If it were perfect, on great recordings it would vanish and the band would seem to appear, on on bad recordings they would sound reliably, well, bad. So unless you expect your stuff to make up for crap recordings, let’s assume nastly sounding stuff is not perfect. We honestly don’t know why not all data correlates.

 

Atmosphere hit on one of the key things - there are two classes of distortions. Musical ones that are musically related ("consonant") and nastly, a-musical ones that your brain says "where the F did that come from?" ("dissonant"). We can tolerate, and sometimes ENJOY large amounts of musical distortion. Example A: tubes. We hear and cringe from even small amounts of dissonant distortion: example B: bad digital, many cheap solid state amps, esepcially modern ones with SPMSs.

 

I will also report that many components are in fact bright and measure so. I can only speculate that they a) jump out in demos as "crisper" (the puppy that runs up to you rather than sitting in the corner of the cage) to they make up for many middle age+ men’s high frequency hearing loss. If like me, you still hear 20 khz, they sound bright, mostly because the ARE bright. I wont name names since that generates a flame war. Mostly speakers and moving coil cartridges.

 

Its why we must listen. And not do quick A-Bs but extended listening (yea, blind if you can pull it off, its not easy).

 

G

 

I have not had any ear fatigue with higher frequencies but have had issues with lower frequencies.

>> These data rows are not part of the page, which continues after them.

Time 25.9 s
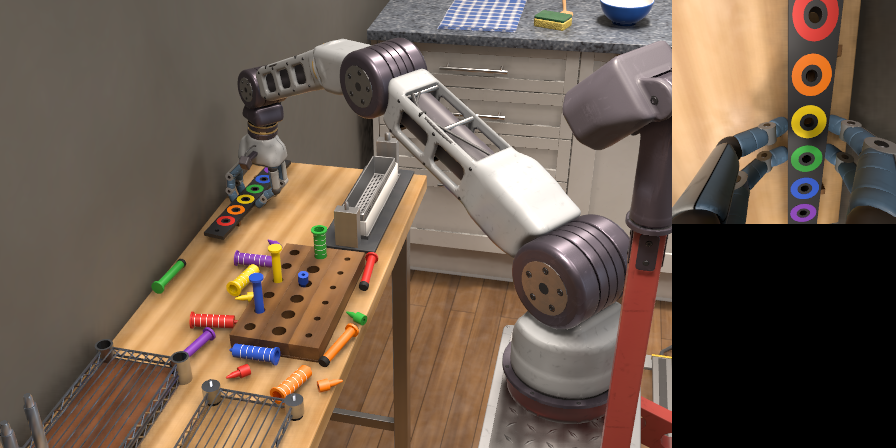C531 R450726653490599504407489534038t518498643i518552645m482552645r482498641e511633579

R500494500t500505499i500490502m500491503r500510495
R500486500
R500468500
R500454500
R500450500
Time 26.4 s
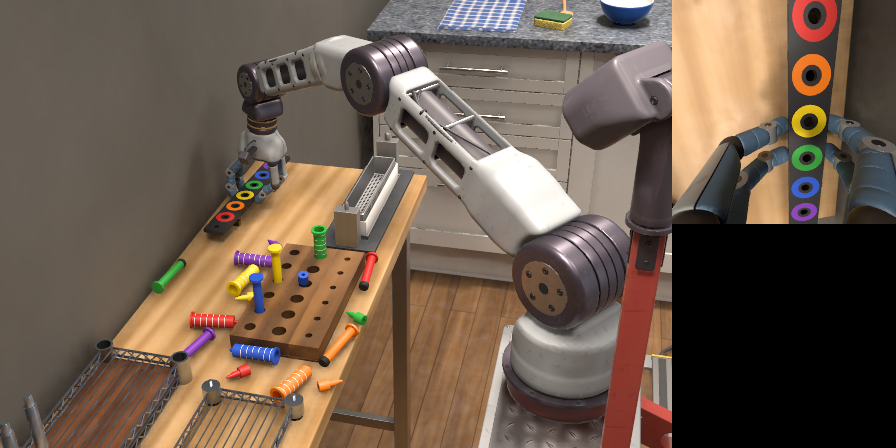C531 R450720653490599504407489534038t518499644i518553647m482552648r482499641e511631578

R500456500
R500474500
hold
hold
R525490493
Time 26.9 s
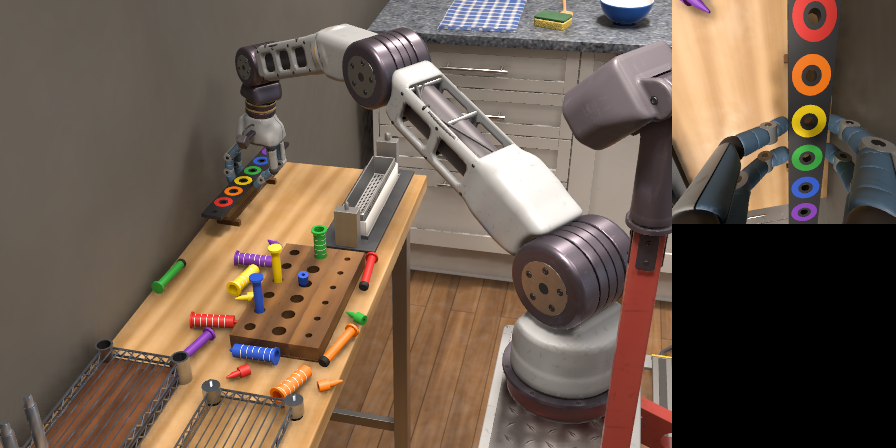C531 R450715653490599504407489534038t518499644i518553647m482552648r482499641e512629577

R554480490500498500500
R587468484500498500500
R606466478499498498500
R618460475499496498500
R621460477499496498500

When adding sub woofers to a system I would get ear pressure and fatigue until I was able to dial in the subs to blend in perfectly with the stand mount speakers and disappear.

 

in my experience, harsh or bright systems are the result of:

1. noisy power supply

2. noisy networks (for digital)

 

The solutions are:

1. A mains power conditioner (PSM 156 is a great option) or mains regenerator if affordable.

2. An audiophile network switch (Bonn 8) with Linear Power Supply

3. Isolate the DAC from the network switch with a renderer (Antipodes EX)

4. Reclocking the digital signal (etherRegen)

5. Only use hard wired connections to

the DAC and avoid optical. 

5. Better power cables with after market fuses.

 

Ghod luck! 

"in my experience, harsh or bright systems are the result of:

1. noisy power supply

2. noisy networks (for digital)"

? Cut out digital and half your problems.